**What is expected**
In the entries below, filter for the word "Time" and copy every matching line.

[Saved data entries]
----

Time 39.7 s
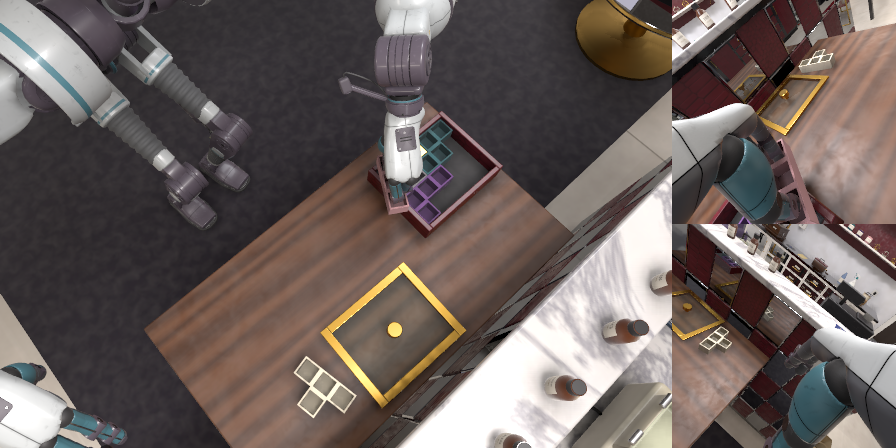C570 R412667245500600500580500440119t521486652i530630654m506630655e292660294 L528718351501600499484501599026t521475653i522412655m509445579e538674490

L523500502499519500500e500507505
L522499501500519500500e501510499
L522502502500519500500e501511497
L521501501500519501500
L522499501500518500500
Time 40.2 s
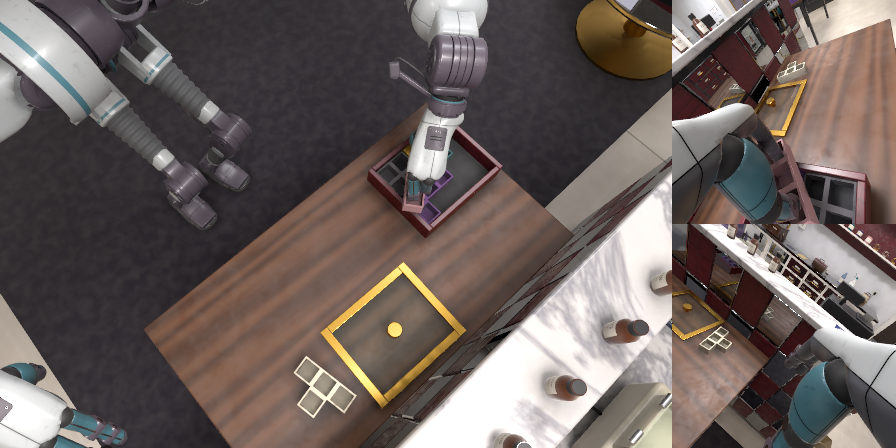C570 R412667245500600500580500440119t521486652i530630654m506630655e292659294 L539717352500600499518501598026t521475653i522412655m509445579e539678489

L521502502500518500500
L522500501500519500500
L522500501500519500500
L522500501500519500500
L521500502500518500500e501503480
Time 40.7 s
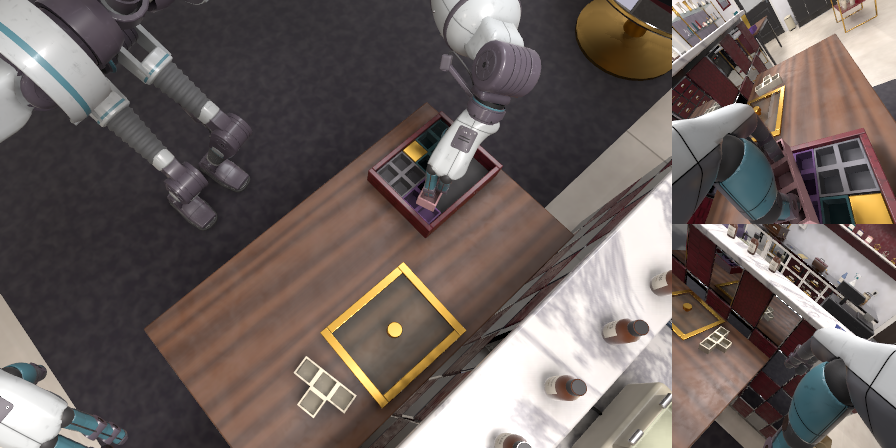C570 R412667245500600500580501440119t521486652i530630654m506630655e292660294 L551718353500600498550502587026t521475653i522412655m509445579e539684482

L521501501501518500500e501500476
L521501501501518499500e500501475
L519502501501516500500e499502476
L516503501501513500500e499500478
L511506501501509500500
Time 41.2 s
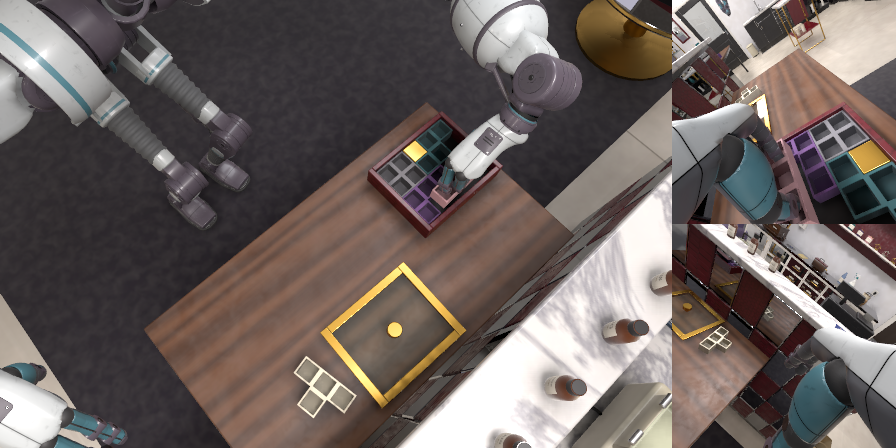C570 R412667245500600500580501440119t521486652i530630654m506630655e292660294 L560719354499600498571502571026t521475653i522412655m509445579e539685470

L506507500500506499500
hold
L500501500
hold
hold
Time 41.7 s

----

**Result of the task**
Time 39.7 s
Time 40.2 s
Time 40.7 s
Time 41.2 s
Time 41.7 s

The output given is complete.